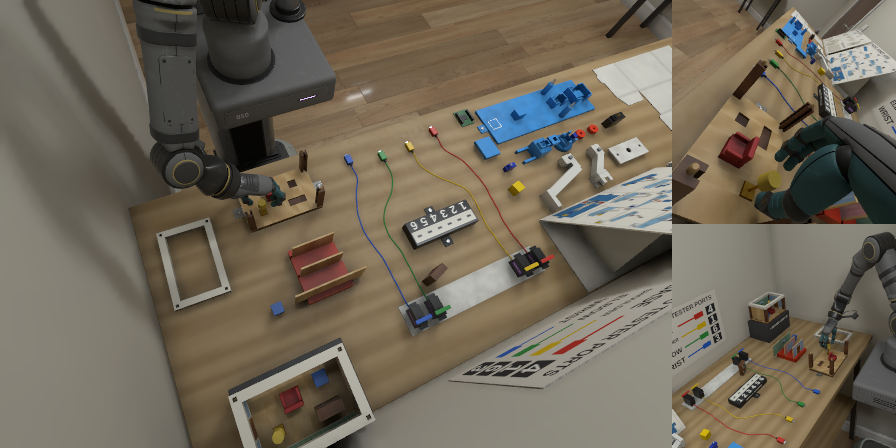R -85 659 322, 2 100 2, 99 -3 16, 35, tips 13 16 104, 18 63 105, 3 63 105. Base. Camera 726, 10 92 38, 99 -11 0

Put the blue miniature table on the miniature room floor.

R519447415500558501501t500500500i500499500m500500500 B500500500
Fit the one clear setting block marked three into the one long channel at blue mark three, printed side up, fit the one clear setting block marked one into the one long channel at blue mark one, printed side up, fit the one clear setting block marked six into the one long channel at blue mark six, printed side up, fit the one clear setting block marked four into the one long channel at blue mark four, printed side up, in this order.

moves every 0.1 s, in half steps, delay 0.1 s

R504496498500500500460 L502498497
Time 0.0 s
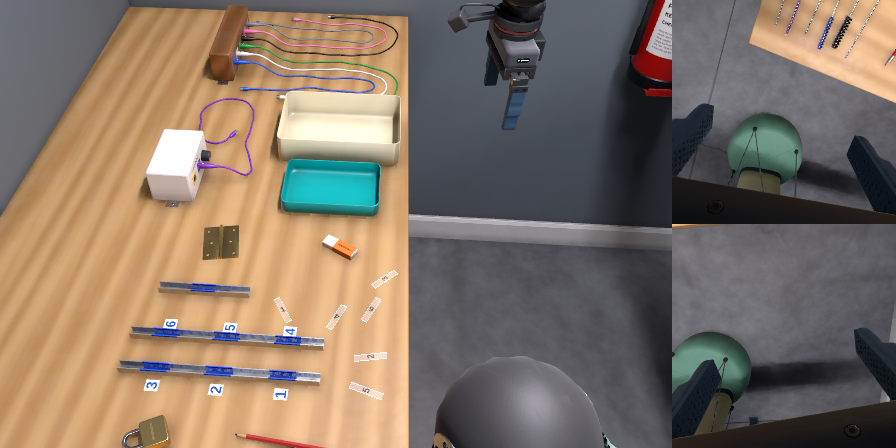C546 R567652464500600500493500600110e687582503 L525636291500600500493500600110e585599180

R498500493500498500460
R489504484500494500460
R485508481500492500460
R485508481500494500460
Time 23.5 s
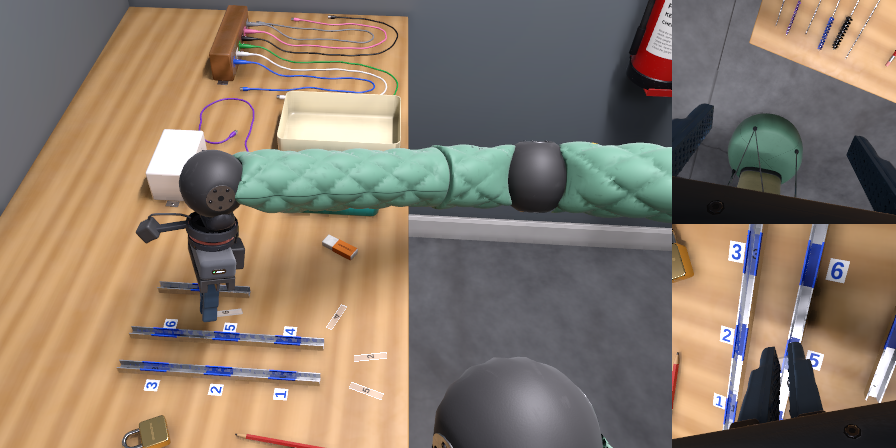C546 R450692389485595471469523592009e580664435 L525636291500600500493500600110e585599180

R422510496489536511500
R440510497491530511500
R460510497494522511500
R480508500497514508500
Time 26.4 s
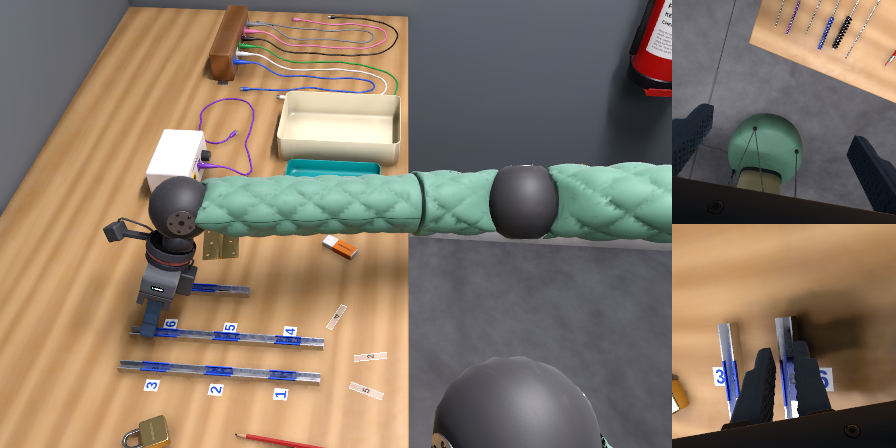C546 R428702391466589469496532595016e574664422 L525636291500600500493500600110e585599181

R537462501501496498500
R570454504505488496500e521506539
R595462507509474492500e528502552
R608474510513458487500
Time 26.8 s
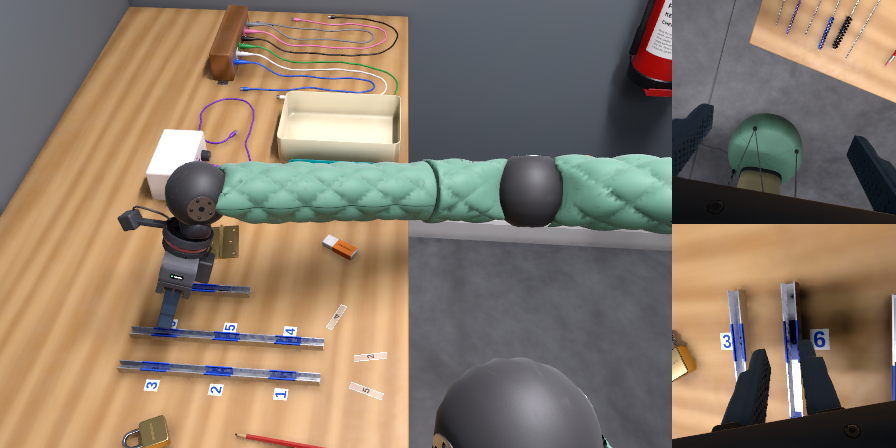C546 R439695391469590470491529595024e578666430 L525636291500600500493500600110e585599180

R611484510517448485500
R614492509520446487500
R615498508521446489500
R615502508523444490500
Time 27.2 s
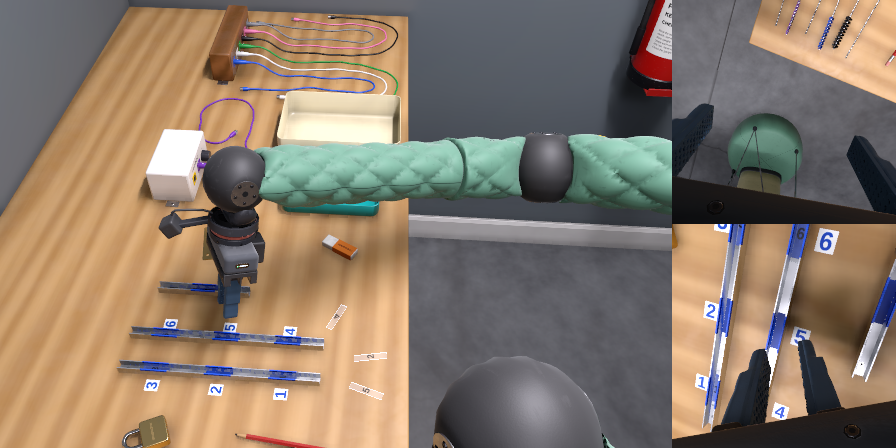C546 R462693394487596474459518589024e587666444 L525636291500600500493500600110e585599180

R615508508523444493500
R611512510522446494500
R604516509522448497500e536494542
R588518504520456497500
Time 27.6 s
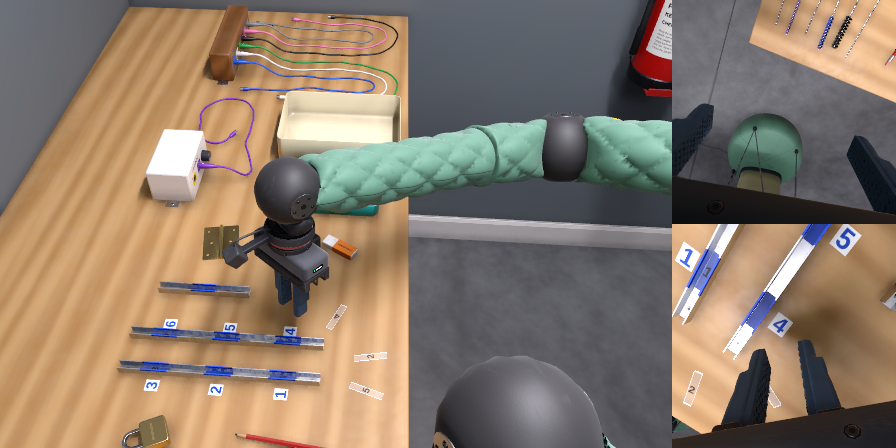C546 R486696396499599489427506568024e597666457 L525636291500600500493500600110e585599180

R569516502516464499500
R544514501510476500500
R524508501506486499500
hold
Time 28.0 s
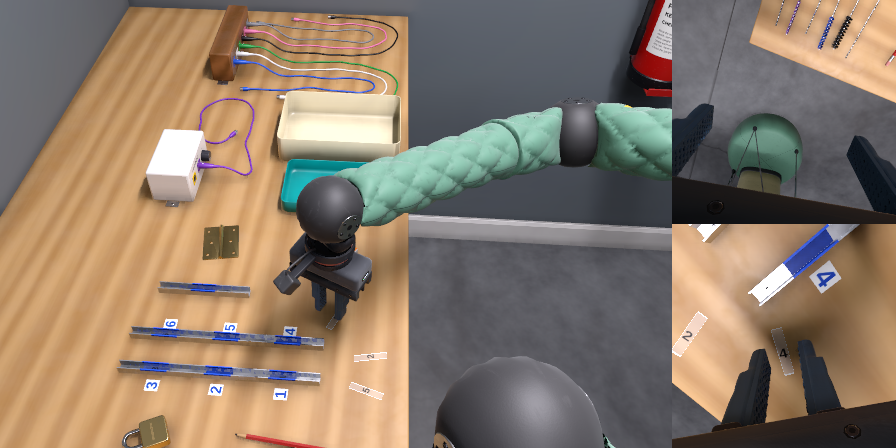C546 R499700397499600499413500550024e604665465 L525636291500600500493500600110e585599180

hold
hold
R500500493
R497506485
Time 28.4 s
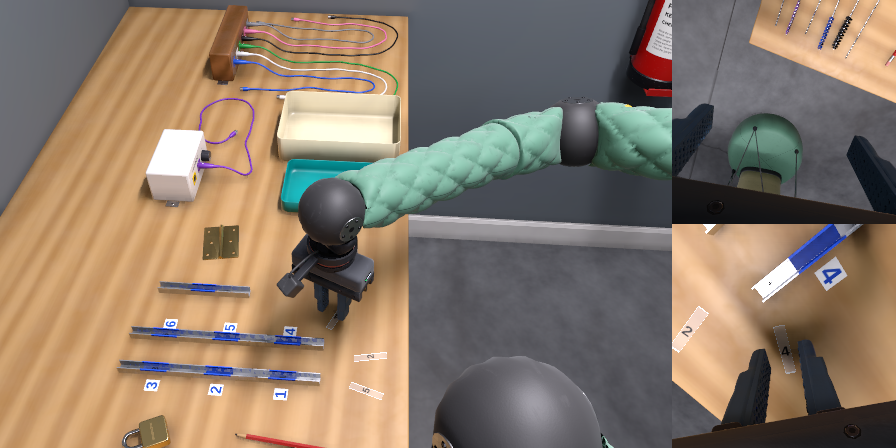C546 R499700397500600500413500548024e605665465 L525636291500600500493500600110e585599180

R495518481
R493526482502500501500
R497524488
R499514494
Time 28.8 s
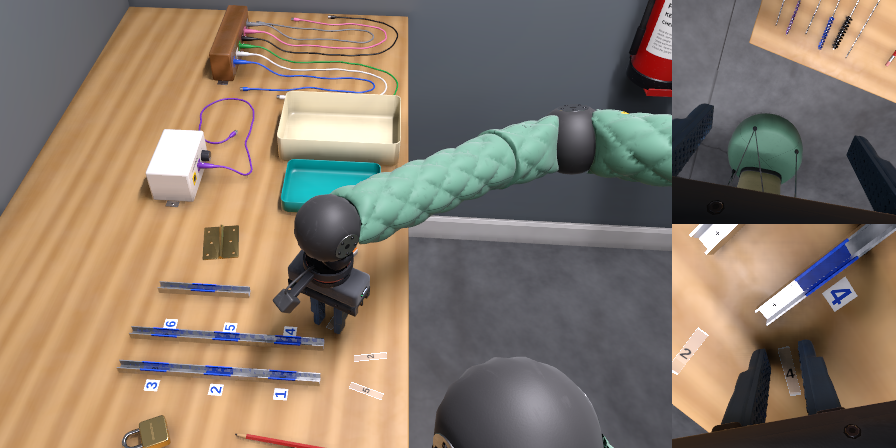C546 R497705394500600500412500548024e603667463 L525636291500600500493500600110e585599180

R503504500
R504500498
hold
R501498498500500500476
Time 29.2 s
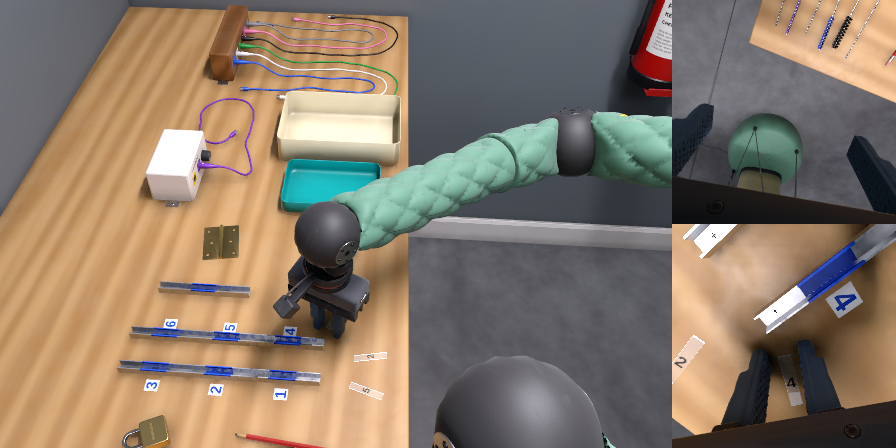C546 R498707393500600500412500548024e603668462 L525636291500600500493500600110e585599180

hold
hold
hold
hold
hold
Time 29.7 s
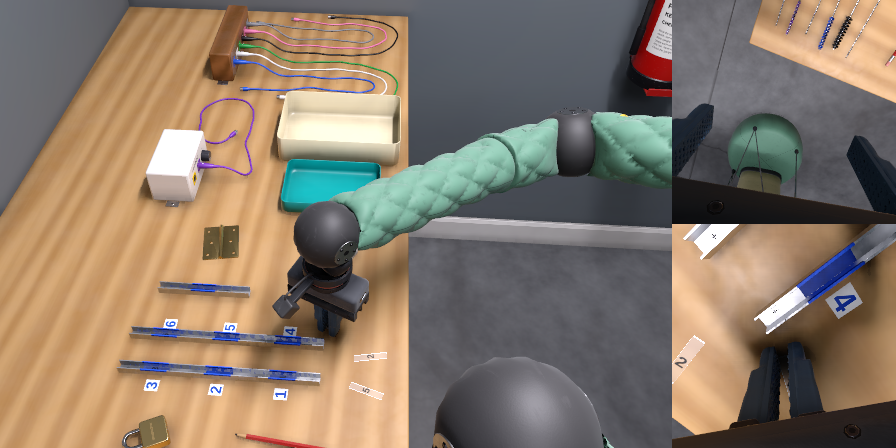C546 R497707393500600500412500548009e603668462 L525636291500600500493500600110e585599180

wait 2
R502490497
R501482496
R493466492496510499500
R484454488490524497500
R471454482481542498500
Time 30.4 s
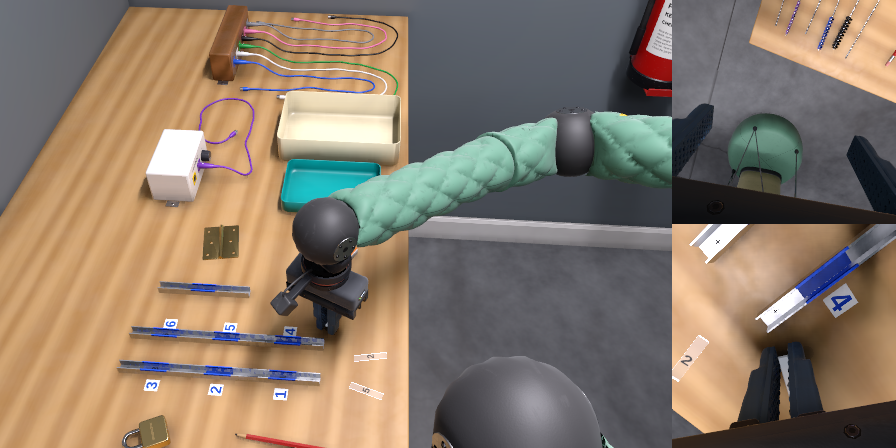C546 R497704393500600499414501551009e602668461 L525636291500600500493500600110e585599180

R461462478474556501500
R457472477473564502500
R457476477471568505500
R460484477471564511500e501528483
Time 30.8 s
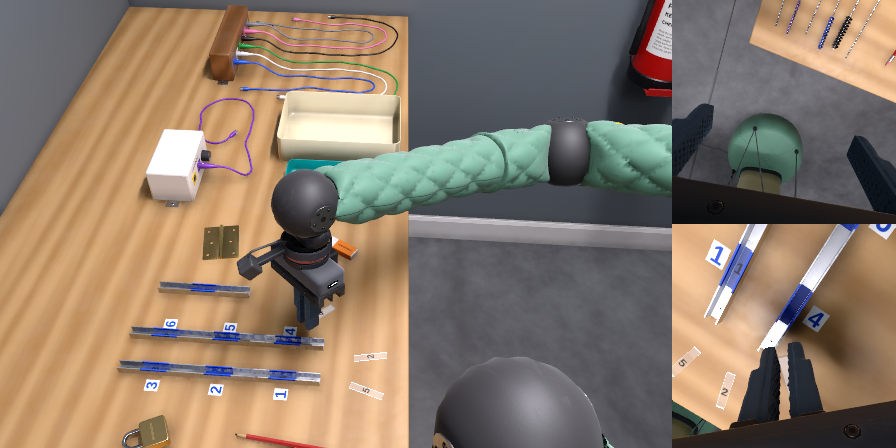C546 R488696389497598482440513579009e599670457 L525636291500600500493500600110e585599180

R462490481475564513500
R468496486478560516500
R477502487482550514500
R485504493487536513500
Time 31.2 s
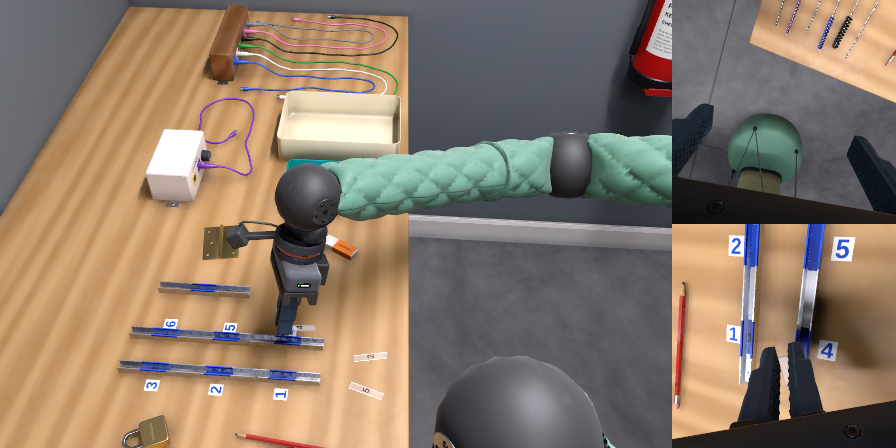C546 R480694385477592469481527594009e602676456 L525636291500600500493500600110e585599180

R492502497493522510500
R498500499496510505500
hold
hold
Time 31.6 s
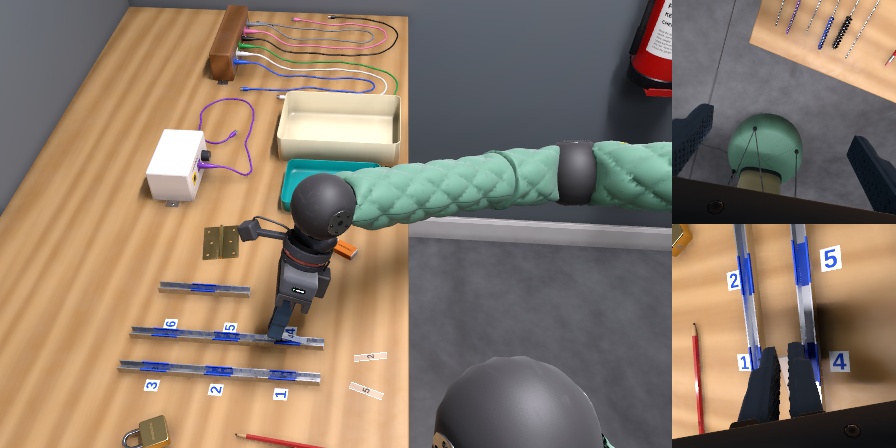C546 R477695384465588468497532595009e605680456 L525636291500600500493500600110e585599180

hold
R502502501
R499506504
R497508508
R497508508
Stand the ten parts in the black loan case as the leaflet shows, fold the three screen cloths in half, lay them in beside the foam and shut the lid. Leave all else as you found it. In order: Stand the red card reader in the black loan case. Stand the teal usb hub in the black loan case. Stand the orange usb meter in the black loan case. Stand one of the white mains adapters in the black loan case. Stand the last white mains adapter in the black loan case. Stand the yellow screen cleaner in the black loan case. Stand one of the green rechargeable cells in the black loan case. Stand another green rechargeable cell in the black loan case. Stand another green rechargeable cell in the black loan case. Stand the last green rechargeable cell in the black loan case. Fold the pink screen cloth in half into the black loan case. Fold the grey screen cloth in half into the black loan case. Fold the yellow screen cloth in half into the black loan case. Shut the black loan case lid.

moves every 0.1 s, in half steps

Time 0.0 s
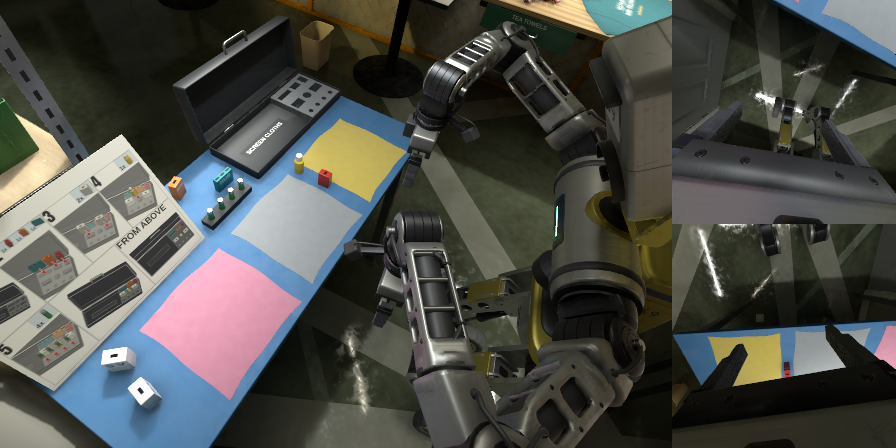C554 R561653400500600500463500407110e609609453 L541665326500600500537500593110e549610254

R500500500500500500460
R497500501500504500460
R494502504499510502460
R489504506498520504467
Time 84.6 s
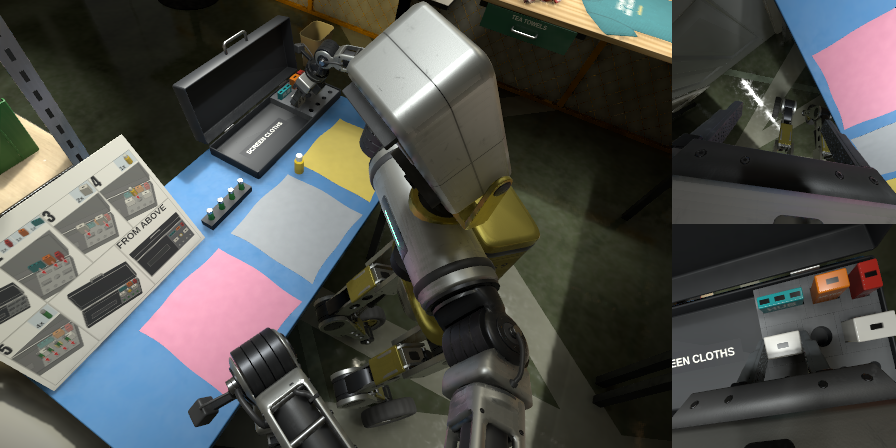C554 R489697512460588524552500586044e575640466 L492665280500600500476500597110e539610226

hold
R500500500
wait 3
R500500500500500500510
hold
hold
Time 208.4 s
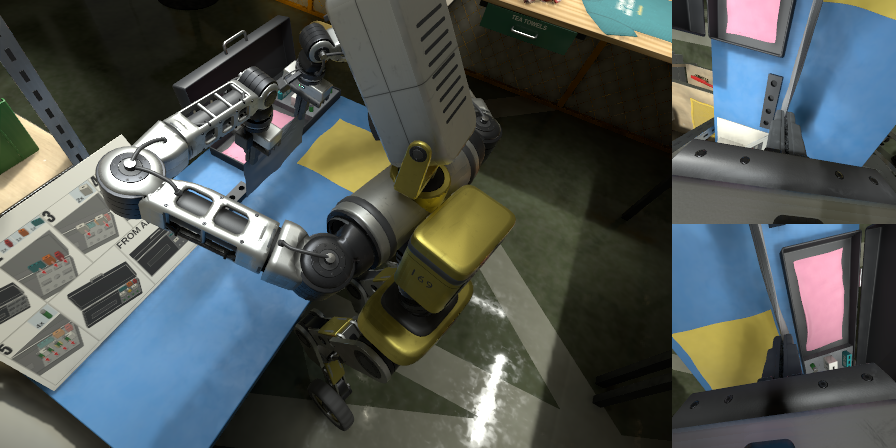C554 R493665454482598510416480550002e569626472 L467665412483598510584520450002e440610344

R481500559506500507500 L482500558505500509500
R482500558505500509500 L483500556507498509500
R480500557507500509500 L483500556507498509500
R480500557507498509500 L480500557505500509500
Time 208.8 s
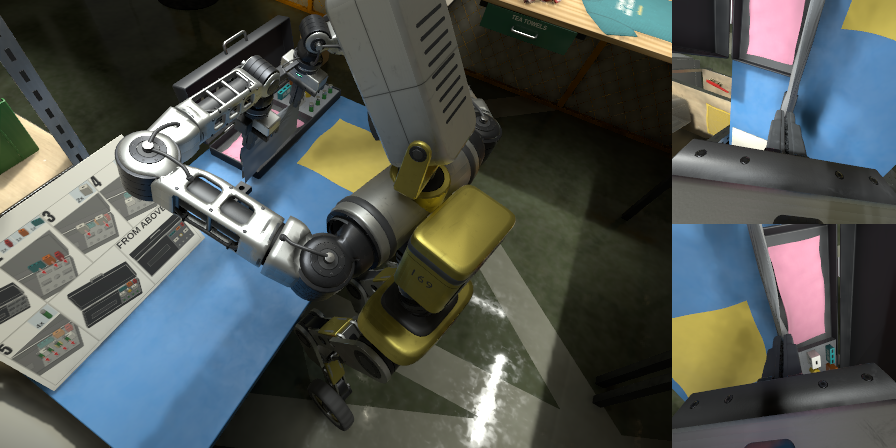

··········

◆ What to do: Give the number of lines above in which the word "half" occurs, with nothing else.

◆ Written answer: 3